13 Mal war das Fantasy-Märchen des mexikanischen Regisseurs Guillermo del Toro nominiert. Viermal konnte die Filmcrew jubeln. Del Toro selbst wurde mit dem Regie-Oscar prämiert.

Sein Film wurde zum Besten Film gekürt. Dazu kamen Auszeichnungen für die Beste Filmmusik und das Beste Szenenbild.

Dicht dahinter mit 3 Oscars landete das Kriegsfilmepos "Dunkirk" (Schnitt, Ton und Tonschnitt). „Three Billboards Outside Ebbing, Missouri“ und wurden je zweimal mit der begehrten Statuette bedacht.
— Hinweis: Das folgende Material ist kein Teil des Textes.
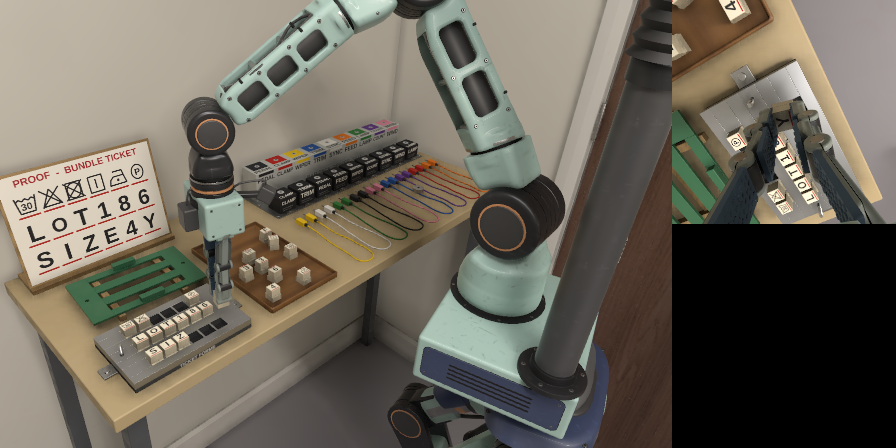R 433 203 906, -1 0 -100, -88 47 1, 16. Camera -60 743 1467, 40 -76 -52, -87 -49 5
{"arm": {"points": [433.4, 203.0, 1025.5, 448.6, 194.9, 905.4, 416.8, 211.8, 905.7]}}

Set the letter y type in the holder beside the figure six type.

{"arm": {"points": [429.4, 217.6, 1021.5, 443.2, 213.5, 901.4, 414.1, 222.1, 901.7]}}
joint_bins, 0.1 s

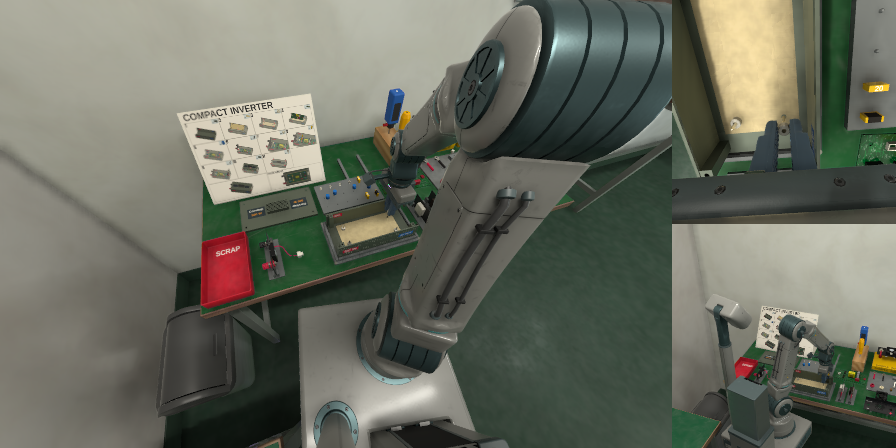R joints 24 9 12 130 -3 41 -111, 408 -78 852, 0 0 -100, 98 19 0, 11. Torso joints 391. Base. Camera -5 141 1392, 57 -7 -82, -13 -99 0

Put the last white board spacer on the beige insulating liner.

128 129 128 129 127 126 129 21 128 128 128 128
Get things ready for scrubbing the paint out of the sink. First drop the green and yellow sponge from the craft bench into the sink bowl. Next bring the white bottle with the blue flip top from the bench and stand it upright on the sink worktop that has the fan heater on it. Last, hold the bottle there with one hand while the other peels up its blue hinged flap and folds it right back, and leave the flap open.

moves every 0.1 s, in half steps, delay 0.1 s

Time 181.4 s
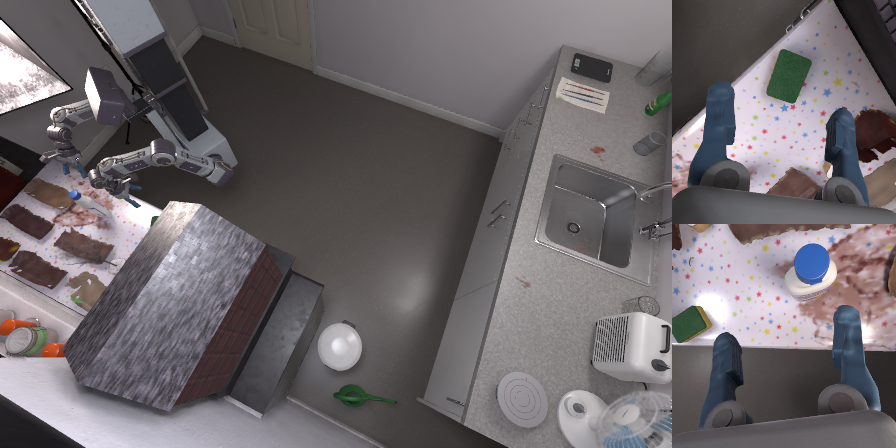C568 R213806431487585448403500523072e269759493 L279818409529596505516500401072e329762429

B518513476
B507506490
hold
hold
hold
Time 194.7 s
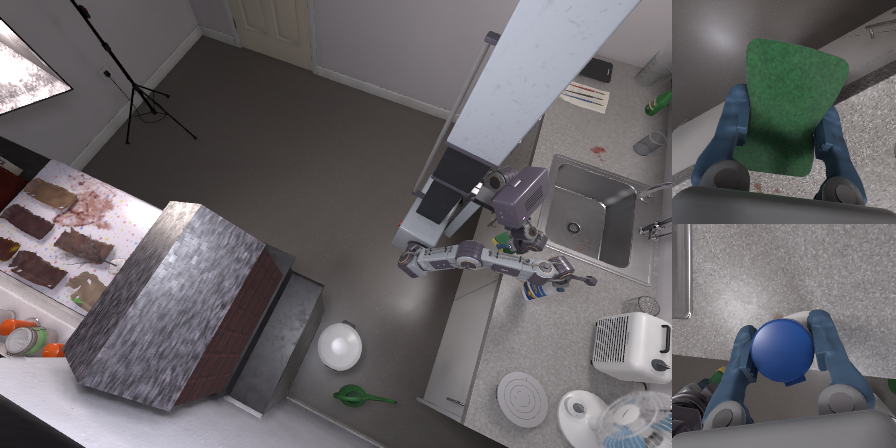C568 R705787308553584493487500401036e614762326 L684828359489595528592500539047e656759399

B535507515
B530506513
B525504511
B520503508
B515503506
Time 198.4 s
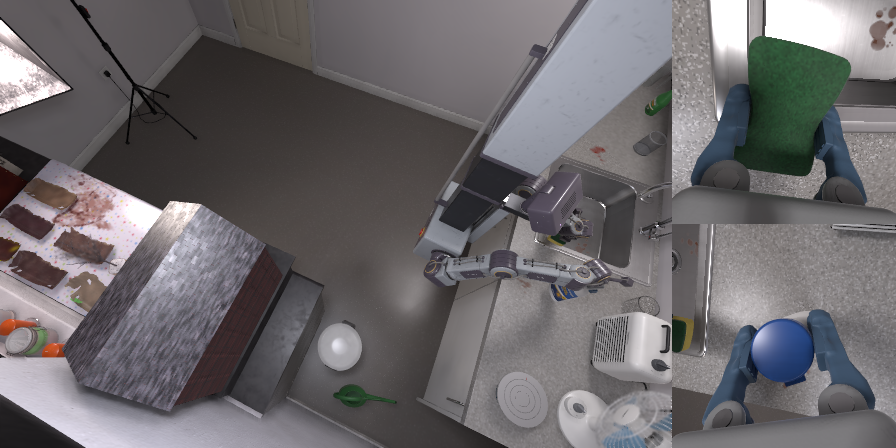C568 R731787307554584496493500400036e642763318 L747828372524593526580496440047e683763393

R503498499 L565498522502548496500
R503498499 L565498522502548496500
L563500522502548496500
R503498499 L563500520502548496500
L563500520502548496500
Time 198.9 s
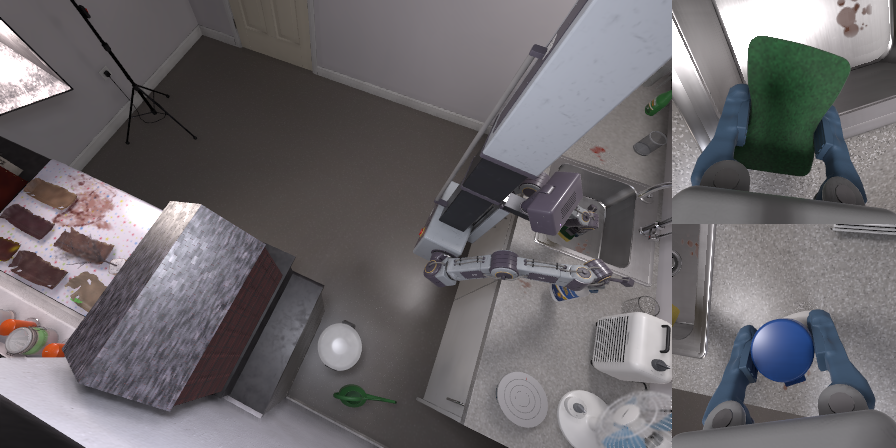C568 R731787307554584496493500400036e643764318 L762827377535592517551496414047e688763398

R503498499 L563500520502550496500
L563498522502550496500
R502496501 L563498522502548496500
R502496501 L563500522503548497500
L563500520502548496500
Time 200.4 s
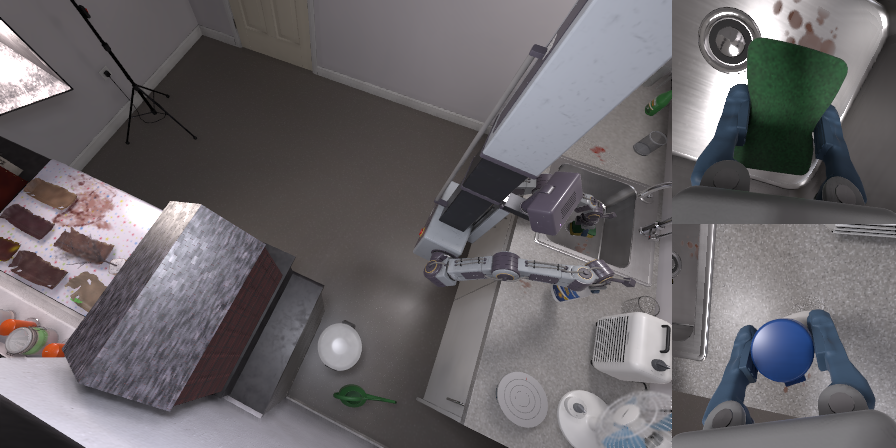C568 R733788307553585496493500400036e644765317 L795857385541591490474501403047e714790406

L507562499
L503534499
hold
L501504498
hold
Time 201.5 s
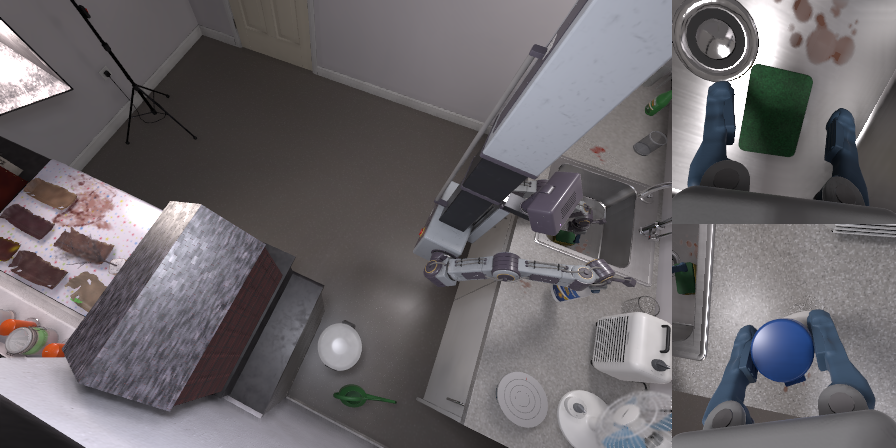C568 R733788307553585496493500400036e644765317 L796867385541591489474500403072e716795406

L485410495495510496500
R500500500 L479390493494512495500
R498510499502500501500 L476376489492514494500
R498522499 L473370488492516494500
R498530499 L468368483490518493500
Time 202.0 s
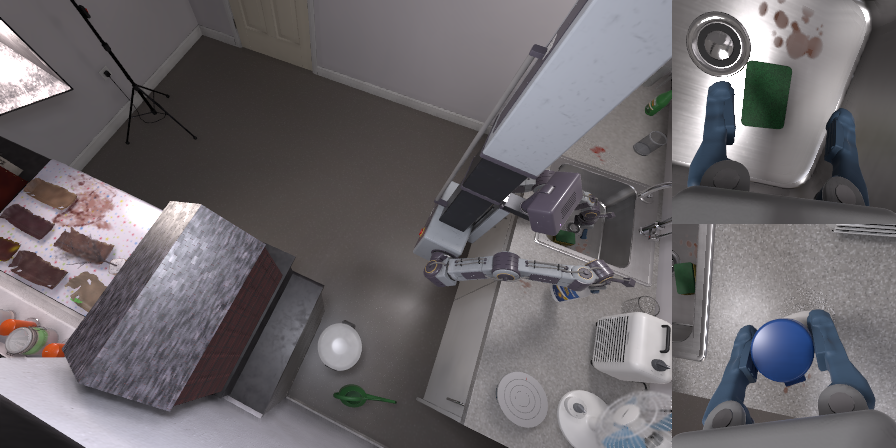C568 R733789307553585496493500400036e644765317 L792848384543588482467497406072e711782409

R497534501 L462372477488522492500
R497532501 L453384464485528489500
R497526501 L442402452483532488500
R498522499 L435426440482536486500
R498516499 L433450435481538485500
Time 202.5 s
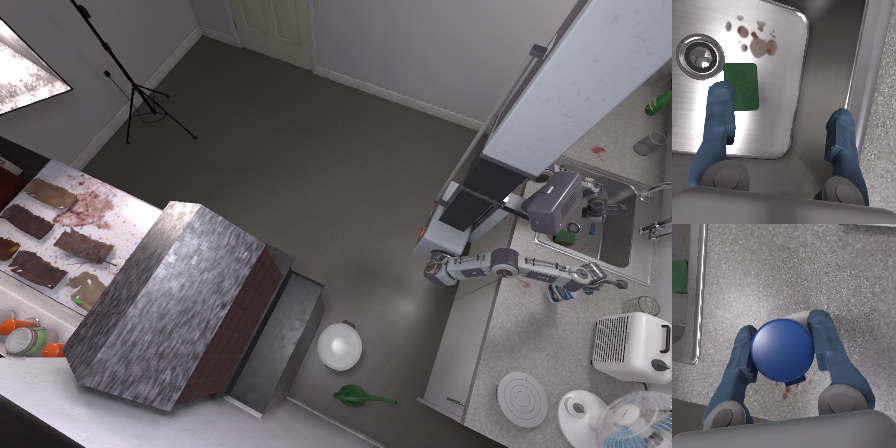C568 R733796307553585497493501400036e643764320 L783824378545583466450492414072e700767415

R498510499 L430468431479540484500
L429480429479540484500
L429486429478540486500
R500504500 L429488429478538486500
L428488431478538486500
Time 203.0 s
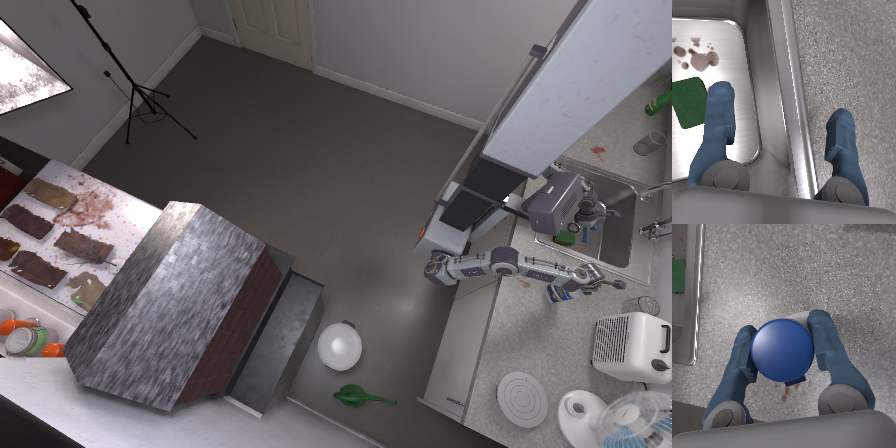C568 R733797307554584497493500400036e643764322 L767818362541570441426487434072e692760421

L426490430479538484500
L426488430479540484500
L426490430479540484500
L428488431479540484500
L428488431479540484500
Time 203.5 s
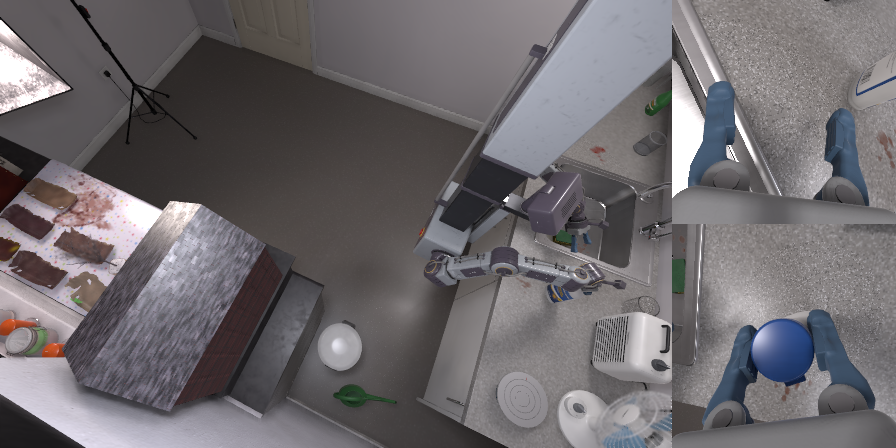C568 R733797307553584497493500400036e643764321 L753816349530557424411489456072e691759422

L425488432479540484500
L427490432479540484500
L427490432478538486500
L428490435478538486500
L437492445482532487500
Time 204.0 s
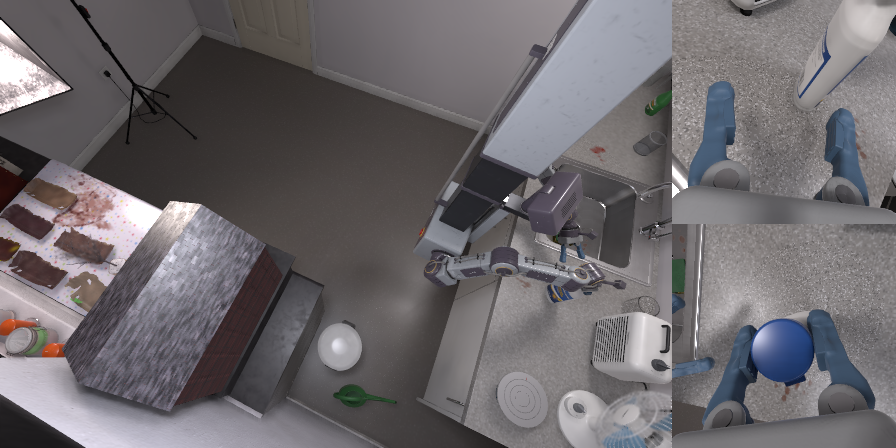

Favoritensiege bei den Hauptdarstellern.

Die Hauptdarsteller in den beiden Spielfilmen steuerten jeweils einen Gewinn bei. Wie schon im Vorfeld vermutet, konnte Frances McDormand ihren zweiten Oscar gewinnen. Gary Oldman überzeugte als Winston Churchill die Academy auf ganzer Linie und erhielt seine erste Oscar-Trophäe.

Alle Preisträger 2018.

  • Bester Film: The Shape of Water
  • Beste Regie: Guillermo del Toro (The Shape of Water)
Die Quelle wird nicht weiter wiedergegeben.